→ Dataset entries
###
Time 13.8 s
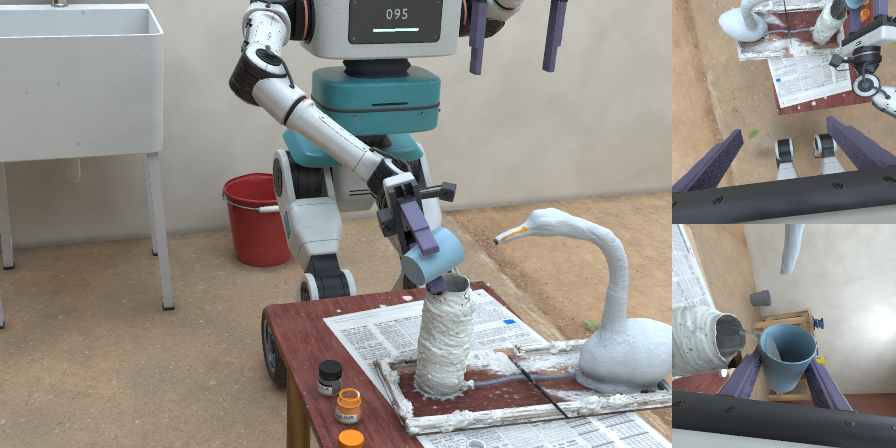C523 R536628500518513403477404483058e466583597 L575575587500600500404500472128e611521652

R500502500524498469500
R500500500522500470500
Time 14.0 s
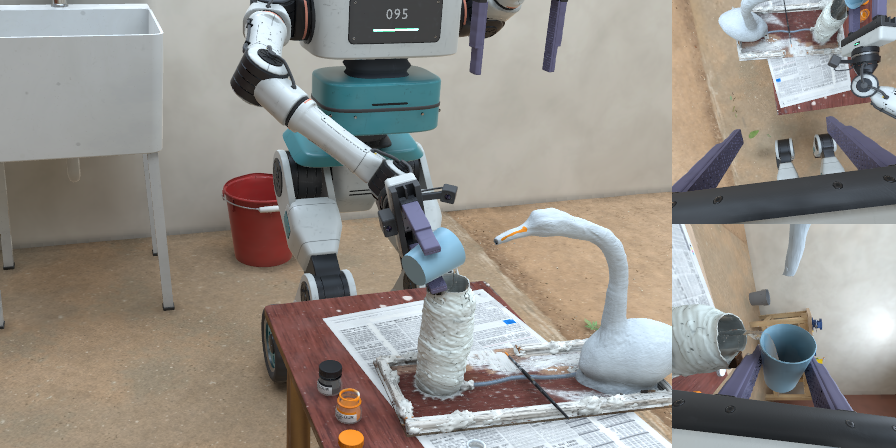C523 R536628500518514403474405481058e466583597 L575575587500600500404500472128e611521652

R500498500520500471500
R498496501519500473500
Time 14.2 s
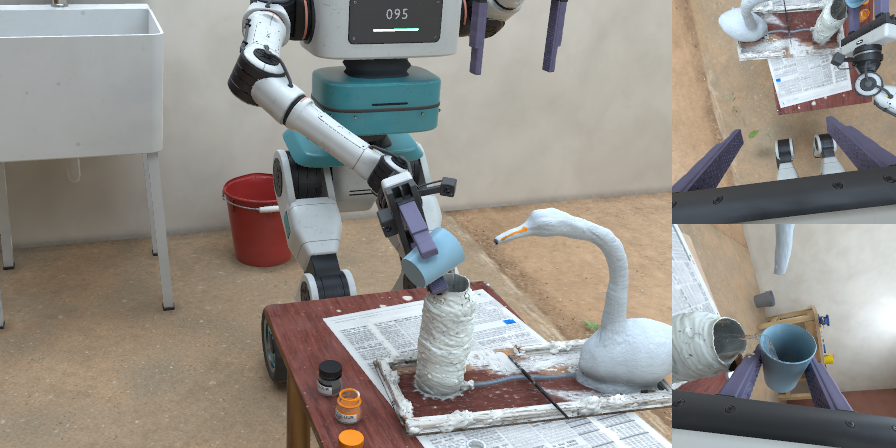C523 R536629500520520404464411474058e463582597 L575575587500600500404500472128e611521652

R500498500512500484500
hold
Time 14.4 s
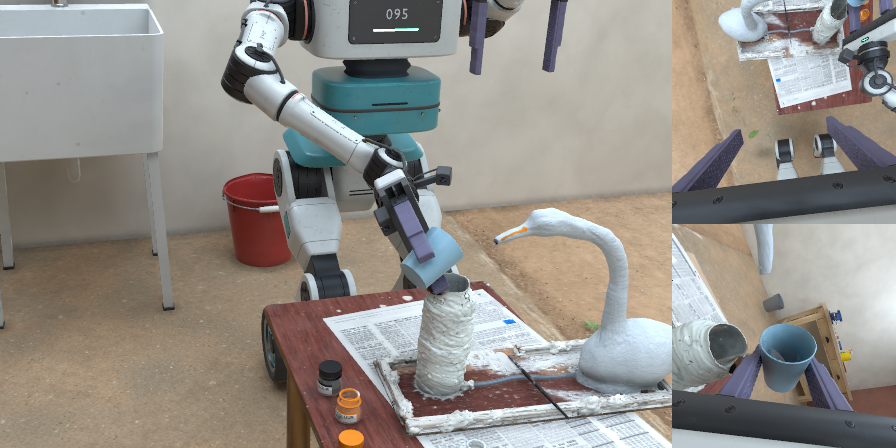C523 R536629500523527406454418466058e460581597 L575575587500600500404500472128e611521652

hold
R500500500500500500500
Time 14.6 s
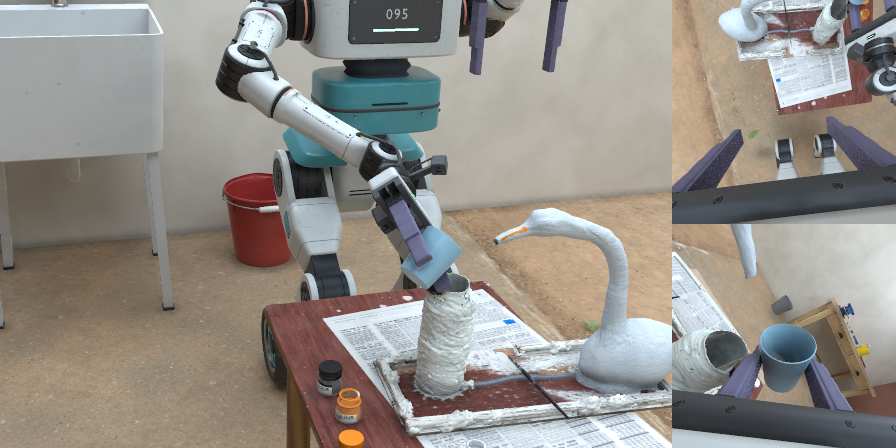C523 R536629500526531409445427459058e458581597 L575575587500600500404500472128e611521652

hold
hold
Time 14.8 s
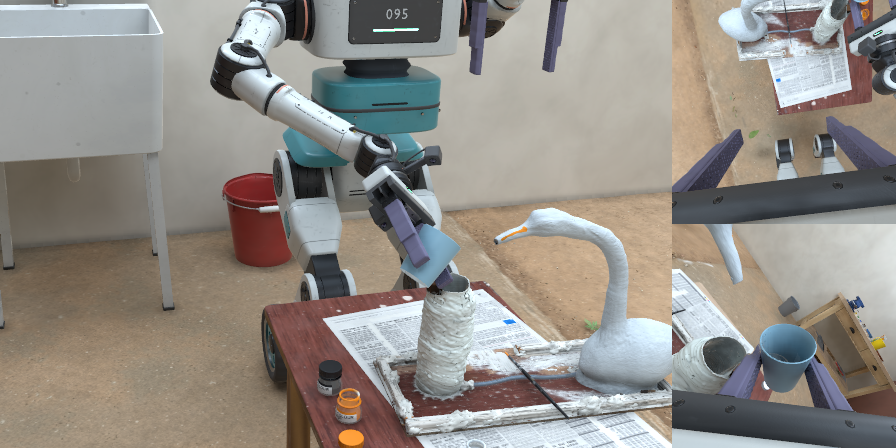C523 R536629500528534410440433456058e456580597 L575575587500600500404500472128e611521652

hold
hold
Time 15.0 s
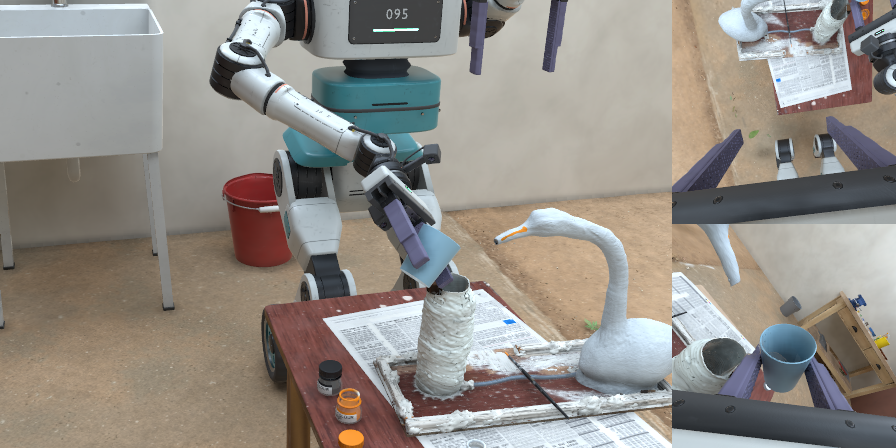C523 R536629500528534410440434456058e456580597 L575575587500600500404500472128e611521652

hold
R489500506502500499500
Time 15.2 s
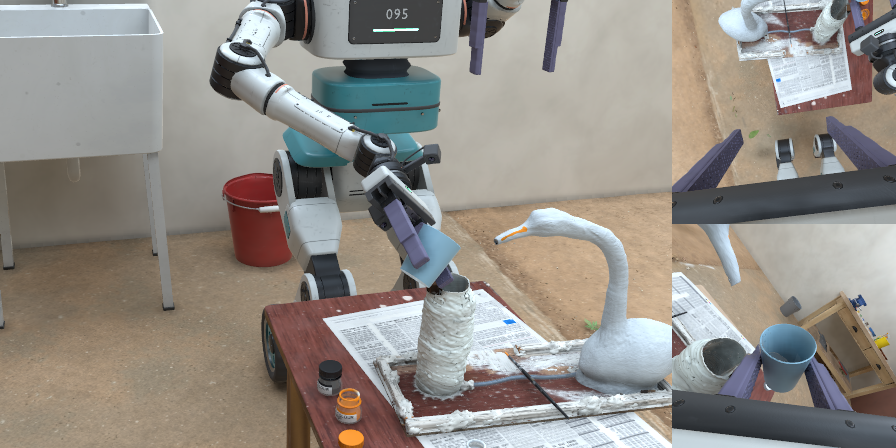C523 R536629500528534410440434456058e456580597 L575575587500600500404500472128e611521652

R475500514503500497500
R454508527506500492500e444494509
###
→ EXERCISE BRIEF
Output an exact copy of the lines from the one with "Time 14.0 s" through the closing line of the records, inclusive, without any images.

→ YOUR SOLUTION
Time 14.0 s
C523 R536628500518514403474405481058e466583597 L575575587500600500404500472128e611521652

R500498500520500471500
R498496501519500473500
Time 14.2 s
C523 R536629500520520404464411474058e463582597 L575575587500600500404500472128e611521652

R500498500512500484500
hold
Time 14.4 s
C523 R536629500523527406454418466058e460581597 L575575587500600500404500472128e611521652

hold
R500500500500500500500
Time 14.6 s
C523 R536629500526531409445427459058e458581597 L575575587500600500404500472128e611521652

hold
hold
Time 14.8 s
C523 R536629500528534410440433456058e456580597 L575575587500600500404500472128e611521652

hold
hold
Time 15.0 s
C523 R536629500528534410440434456058e456580597 L575575587500600500404500472128e611521652

hold
R489500506502500499500
Time 15.2 s
C523 R536629500528534410440434456058e456580597 L575575587500600500404500472128e611521652

R475500514503500497500
R454508527506500492500e444494509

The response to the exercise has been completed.